Я опять задремал и не слышал, как собрались наши. Говорили, должно быть, о делах Тайного Общества. Проснулся оттого, что музыка умолкла, и мертвые кости из мешка посыпались: Грибоедов смеялся.
— Ну, полно, господа, вздор молоть!
— Почему вздор?
— Сто человек прапорщиков хотят в России сделать революцию!
— Не сто человек, а весь народ…
— Ну, народ лучше оставьте.
Я вошел в комнату. Грибоедов сжал свои тонкие губы, посмотрел из-под очков и прибавил уже без смеха, с неизъяснимою горечью:
— Народу до нас дела нет. Он разрознен с нами навеки. Господа и крестьяне в России — двух разных племен. И каким черным волшебством это сделалось, что мы чужие между своими? Изверги, шуты гороховые, хуже, чем немцы. Петрушкины дети…
— Какой Петрушка?
— Да он же, любимчик ваш, Петр Великий, чтоб ему…
Выругался, засмеялся опять и забренчал одним пальцем по клавишам рылеевскую песенку:
— Ну, право же, господа, поедемте-ка лучше в Шустер-клуб. Сколько там портеру и как дешево! Зададим тринкену и к черту политику!
Идучи домой с Иваном Ивановичем Пущиным, напомнил я ему, как намедни Грибоедов звал нас в церковь: «В храмах Божьих, — говорит, — собираются русские люди, думают и молятся по-русски. Мы — русские только в церкви».
Пущин задумался.
— Что ж, — говорит, — а ведь это, пожалуй, и правда?
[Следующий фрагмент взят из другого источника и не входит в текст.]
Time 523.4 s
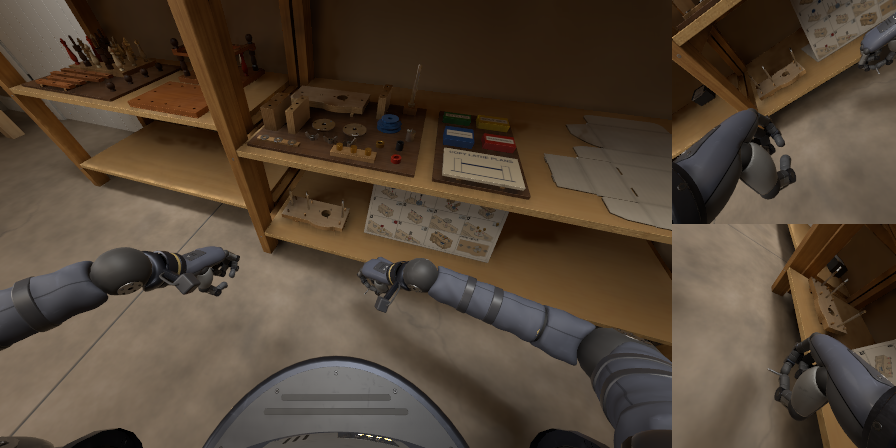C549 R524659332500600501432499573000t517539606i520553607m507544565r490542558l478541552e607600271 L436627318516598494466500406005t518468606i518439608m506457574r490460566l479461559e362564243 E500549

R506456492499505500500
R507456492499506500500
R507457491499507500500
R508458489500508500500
— Какая правда? Вы-то сами, — говорю, — в церковь ходите?
— Хожу.
— И за царя молитесь?
— Нет; да ведь это не главное.
— Как же не главное, когда царь — глава церкви?
— Не царь, а Христос.
— У кого Христос, а у нас царь.
— Почему у нас?
— А потому, что государи российские суть главою церкви.
— Вы это откуда?
Я сказал, откуда. Удивился он.
— Чудн'o. Как же этого никто не знает?
— Да, — говорю, — самодержавие свергаем, а на чем оно стоит, не знаем.
Помолчали.
— Так-то, — говорю, — Иван Иванович. Уж лучше в Шустер-клуб, чем в церковь. А то ведь — кощунство: что для народа — святыня, то для нас — трын-трава, по рылеевской песенке…
— Или сухая курица, — усмехнулся Пущин.
— Как это, — говорю, — сухая курица?
— А в Москве, — объясняет, — такой человек был: нарочно ездил в Киев, чтобы отведать мощи, и на вопрос, какого они вкуса, отвечал: «Точно сухая курица, — ни сока, ни вкуса»…
Я не понял было, а потом рассмеялся так, что задохся, а Пущин посмотрел на меня с удивлением.
— Вот именно, святые мощи, как сухую курицу, жуем!
Июля 11. Булгарин и Греч — издатели подлейших «Литературных Листков». Об этой парочке в «Сумасшедшем доме» Воейкова:
Собаки — оба, Греч и Булгарин: гадят при всех и глядят на всех невинными глазами.
— Правда, что Греч служит в тайной полиции? — спросил намедни Рылеев.
— Вздор! Он предлагал себя, да его не взяли, — ответил Булгарин.
А подвыпив, начал обнимать и целовать Греча.